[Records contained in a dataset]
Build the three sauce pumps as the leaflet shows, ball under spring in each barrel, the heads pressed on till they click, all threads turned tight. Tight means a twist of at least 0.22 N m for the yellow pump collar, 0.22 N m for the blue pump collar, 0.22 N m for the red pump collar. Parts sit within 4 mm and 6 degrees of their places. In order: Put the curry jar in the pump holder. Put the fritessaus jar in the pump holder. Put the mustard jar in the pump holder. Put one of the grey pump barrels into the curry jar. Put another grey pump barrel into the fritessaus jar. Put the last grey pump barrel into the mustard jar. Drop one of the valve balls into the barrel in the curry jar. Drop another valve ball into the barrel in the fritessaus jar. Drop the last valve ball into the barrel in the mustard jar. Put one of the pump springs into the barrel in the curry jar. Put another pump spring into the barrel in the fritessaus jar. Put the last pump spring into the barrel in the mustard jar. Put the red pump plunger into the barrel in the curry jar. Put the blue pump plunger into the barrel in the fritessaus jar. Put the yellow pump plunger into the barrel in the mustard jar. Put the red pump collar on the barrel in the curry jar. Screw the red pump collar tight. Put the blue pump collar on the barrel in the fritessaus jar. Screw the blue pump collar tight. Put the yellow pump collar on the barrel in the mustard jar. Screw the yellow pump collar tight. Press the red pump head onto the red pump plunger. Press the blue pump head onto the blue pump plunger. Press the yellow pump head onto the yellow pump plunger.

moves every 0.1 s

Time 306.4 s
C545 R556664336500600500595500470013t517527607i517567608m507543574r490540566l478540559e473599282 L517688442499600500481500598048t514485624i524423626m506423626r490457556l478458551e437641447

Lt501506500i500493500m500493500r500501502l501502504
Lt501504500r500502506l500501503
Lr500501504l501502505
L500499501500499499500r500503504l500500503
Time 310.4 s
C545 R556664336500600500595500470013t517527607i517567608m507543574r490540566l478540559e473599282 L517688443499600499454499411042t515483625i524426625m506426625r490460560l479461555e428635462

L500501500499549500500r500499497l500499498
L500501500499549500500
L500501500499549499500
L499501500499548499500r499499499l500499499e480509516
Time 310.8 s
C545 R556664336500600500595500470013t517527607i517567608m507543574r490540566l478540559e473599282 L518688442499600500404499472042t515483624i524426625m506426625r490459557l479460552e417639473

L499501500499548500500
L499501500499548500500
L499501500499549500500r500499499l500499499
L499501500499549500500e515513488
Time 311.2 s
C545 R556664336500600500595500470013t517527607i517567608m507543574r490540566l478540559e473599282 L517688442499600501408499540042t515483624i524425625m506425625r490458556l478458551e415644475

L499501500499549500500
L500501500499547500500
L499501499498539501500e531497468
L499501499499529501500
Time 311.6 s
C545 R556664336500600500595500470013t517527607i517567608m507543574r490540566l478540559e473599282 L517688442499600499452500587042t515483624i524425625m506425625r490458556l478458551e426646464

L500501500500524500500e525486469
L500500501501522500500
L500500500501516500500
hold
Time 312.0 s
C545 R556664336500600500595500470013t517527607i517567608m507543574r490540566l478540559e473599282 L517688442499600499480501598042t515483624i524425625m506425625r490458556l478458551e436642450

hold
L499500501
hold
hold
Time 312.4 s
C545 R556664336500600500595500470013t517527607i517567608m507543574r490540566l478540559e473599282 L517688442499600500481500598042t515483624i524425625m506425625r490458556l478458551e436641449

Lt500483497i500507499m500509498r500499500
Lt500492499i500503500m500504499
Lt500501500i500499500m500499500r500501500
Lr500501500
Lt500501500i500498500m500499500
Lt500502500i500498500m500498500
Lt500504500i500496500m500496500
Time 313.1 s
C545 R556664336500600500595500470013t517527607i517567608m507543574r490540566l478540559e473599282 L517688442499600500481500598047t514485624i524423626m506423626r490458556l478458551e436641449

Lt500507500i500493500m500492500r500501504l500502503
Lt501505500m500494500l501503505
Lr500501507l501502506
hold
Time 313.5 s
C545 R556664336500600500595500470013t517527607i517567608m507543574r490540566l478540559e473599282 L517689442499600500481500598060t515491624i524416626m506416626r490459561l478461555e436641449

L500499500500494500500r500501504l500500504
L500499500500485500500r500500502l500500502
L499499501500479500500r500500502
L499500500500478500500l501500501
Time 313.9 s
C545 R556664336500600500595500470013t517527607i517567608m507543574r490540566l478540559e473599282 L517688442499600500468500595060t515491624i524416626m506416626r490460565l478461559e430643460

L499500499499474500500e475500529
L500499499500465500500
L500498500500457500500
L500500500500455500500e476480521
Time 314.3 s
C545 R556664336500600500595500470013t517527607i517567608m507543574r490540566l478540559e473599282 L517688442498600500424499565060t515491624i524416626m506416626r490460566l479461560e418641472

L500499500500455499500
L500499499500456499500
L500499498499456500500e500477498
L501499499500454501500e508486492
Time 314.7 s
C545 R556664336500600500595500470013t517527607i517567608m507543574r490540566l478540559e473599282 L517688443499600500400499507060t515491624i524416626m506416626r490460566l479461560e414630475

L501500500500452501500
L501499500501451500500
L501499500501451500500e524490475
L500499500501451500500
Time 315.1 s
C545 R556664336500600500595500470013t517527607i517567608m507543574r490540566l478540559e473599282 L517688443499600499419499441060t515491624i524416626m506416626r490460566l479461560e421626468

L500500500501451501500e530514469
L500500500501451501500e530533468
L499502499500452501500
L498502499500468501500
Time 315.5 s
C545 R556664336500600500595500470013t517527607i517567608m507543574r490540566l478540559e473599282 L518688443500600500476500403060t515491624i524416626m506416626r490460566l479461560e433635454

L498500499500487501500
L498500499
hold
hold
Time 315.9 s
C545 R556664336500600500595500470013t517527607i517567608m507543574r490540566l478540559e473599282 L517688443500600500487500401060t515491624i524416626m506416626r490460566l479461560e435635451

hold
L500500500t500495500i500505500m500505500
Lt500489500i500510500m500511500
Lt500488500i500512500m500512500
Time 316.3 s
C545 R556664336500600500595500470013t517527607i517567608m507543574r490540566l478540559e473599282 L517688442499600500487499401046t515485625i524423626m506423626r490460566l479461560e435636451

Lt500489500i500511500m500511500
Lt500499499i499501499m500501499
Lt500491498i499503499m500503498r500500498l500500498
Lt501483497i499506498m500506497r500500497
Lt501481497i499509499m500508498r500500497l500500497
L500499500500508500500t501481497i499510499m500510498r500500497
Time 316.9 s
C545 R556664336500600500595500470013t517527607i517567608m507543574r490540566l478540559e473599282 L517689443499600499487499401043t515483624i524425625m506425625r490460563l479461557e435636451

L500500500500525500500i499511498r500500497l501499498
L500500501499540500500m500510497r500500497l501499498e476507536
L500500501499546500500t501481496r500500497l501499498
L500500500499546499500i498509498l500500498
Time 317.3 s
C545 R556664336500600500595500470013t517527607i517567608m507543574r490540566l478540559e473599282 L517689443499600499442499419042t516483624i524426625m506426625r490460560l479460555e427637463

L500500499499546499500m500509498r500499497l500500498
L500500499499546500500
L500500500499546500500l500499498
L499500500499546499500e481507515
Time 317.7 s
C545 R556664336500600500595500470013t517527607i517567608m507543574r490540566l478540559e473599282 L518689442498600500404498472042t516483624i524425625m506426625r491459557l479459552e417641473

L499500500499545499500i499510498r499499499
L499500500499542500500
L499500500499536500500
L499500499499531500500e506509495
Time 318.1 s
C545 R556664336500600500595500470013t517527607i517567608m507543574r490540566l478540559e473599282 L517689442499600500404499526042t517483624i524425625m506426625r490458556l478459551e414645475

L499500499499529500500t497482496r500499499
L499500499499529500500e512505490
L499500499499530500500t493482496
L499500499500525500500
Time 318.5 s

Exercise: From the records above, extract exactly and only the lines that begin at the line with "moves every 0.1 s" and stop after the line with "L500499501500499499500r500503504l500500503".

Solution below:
moves every 0.1 s

Time 306.4 s
C545 R556664336500600500595500470013t517527607i517567608m507543574r490540566l478540559e473599282 L517688442499600500481500598048t514485624i524423626m506423626r490457556l478458551e437641447

Lt501506500i500493500m500493500r500501502l501502504
Lt501504500r500502506l500501503
Lr500501504l501502505
L500499501500499499500r500503504l500500503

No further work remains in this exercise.